将hbase-indexer-1.5-cdh5.4.1.tar.gz拷贝到node2或者node3上
解压缩hbase-indexer-1.5-cdh5.4.1.tar.gz:

tar zxvf hbase-indexer-1.5-cdh5.4.1.tar.gz

修改hbase-indexer的参数:

vim hbase-indexer-1.5-cdh5.4.1/conf/hbase-indexer-site.xml
<?xml version="1.0"?>
<configuration>
<property>
  <name>hbaseindexer.zookeeper.connectstring</name>
  <!--此处需根据zookeeper集群的实际配置修改-->
  <value>node1:2181,node2:2181,node3:2181</value>
</property>
<property>
  <name>hbase.zookeeper.quorum</name>
  <!--此处需根据zookeeper集群的实际配置修改-->
  <value>node1,node2,node3</value>
</property>
</configuration>

配置hbase-indexer-env.sh:

vim hbase-indexer-1.5-cdh5.4.1/conf/hbase-indexer-env.sh

修改JAVA_HOME

# Set environment variables here.

# This script sets variables multiple times over the course of starting an hbase-indexer process,
# so try to keep things idempotent unless you want to take an even deeper look
# into the startup scripts (bin/hbase-indexer, etc.)

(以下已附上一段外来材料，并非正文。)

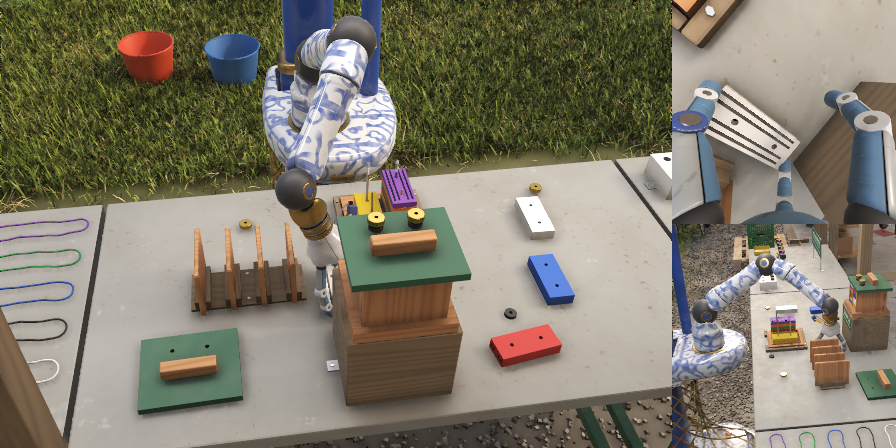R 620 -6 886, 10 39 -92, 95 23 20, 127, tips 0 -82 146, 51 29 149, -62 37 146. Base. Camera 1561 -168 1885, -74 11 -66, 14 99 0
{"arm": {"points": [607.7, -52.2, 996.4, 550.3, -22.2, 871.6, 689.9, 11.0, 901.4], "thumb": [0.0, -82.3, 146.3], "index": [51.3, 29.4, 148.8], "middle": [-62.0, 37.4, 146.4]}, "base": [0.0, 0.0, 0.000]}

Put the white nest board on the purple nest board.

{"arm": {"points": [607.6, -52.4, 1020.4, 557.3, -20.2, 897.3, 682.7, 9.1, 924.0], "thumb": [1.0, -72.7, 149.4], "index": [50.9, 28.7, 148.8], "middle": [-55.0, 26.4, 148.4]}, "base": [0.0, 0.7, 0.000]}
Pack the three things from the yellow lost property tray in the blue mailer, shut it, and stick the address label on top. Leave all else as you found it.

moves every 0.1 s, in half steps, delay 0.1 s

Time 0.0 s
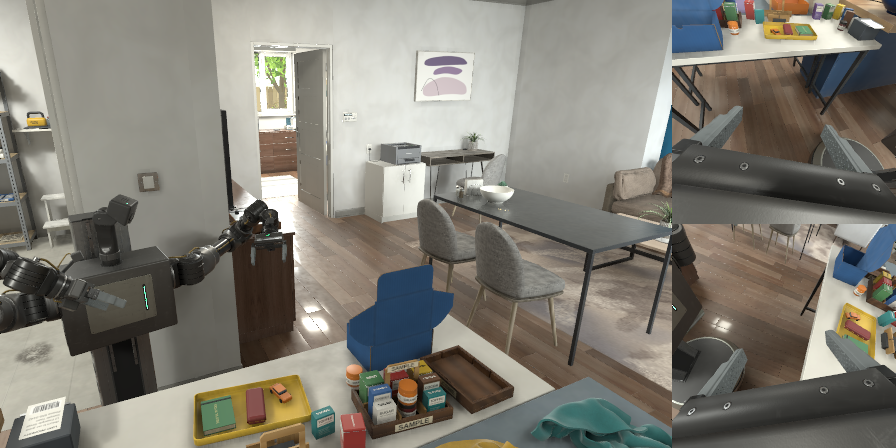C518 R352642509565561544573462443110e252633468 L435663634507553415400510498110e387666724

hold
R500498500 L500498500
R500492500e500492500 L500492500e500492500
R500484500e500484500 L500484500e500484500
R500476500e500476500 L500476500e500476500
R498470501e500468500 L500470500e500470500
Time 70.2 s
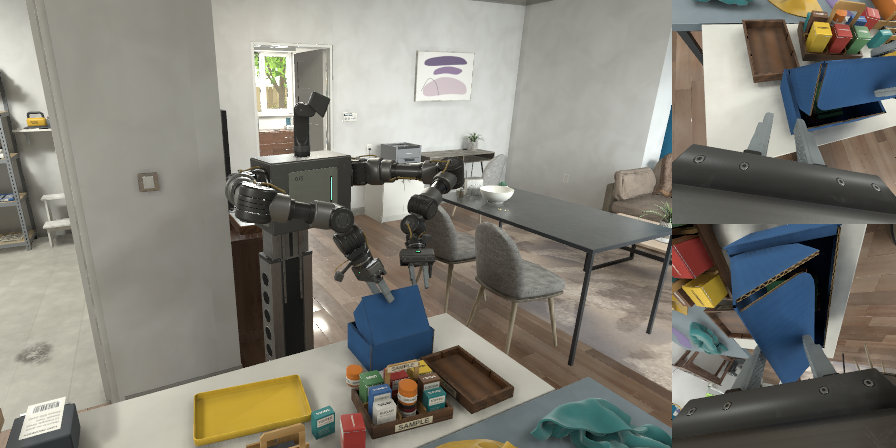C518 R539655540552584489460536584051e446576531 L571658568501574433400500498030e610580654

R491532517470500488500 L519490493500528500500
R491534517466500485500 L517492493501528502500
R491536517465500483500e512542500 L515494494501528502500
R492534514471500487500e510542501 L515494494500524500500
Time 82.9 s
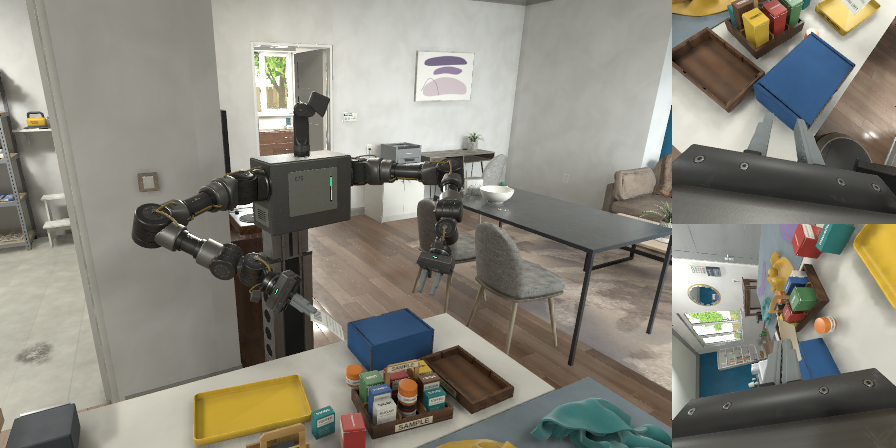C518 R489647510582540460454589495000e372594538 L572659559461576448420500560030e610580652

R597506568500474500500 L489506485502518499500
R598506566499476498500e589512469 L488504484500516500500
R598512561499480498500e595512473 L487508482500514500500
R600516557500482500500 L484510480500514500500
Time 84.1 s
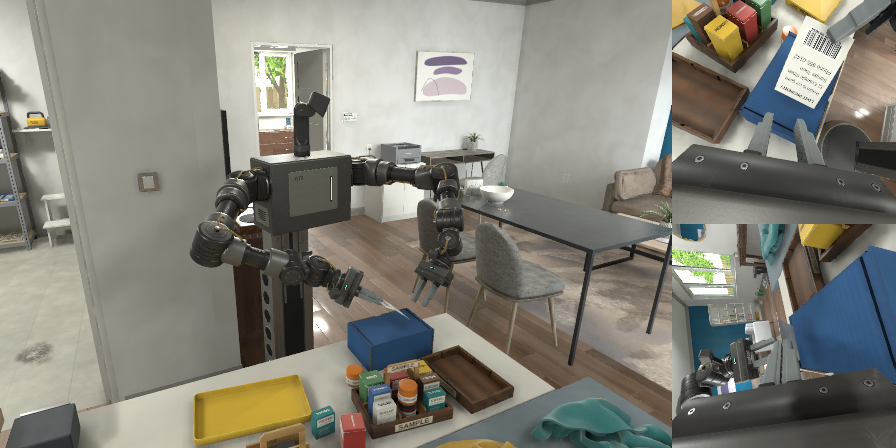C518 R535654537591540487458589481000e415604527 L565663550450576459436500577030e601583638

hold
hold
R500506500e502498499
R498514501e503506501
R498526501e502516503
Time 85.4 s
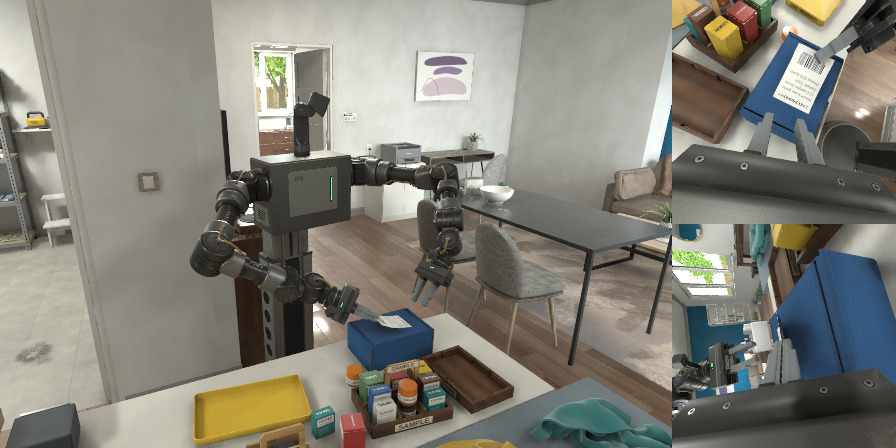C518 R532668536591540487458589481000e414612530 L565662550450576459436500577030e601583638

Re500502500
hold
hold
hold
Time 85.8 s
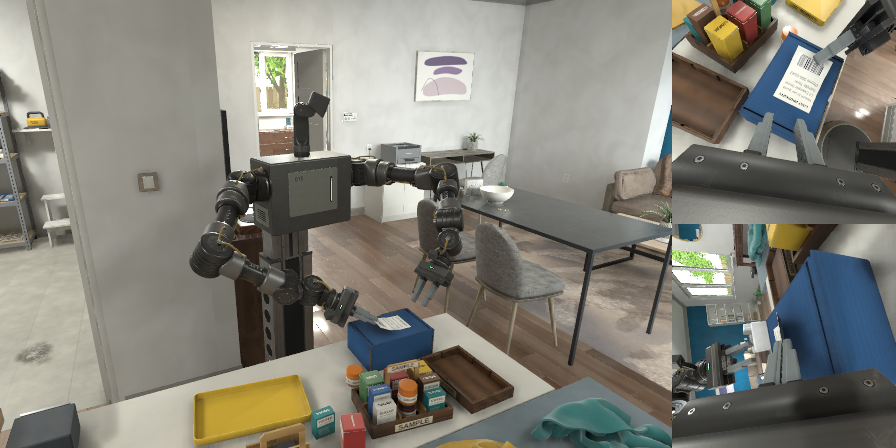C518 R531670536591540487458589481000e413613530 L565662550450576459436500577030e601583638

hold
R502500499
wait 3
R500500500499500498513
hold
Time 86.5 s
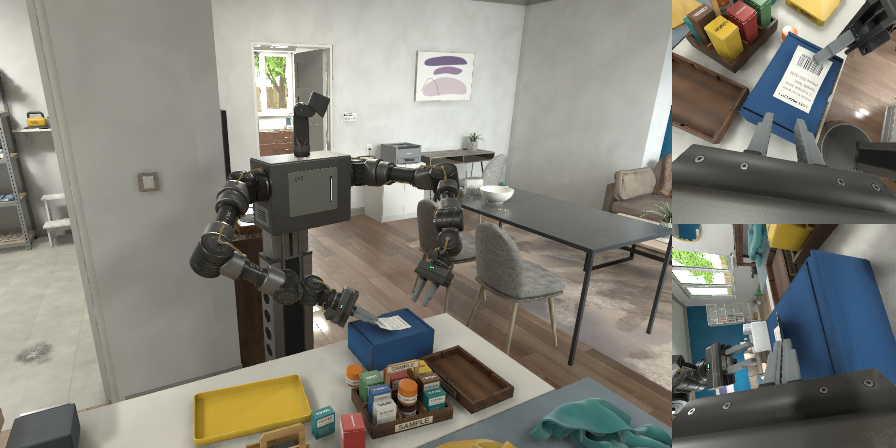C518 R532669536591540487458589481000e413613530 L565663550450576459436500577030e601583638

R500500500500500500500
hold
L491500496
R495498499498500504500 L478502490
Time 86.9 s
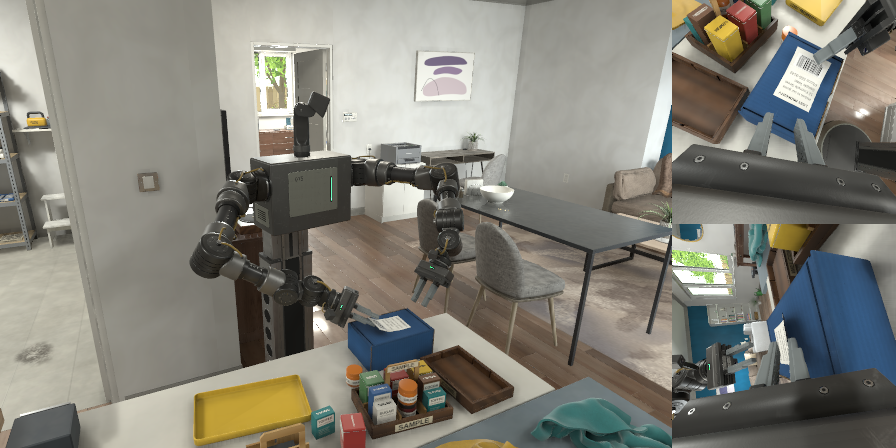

# The java implementation to use.  Java 1.6 required.
export JAVA_HOME=/usr/java/jdk1.7.0/
#根据实际环境修改

# Extra Java CLASSPATH elements.  Optional.
# export HBASE_INDEXER_CLASSPATH=

# The maximum amount of heap to use, in MB. Default is 1000.
# export HBASE_INDEXER_HEAPSIZE=1000

# Extra Java runtime options.
# Below are what we set by default.  May only work with SUN JVM.
# For more on why as well as other possible settings,
# see http://wiki.apache.org/hadoop/PerformanceTuning
export HBASE_INDEXER_OPTS="$HBASE_INDEXER_OPTS -XX:+UseConcMarkSweepGC"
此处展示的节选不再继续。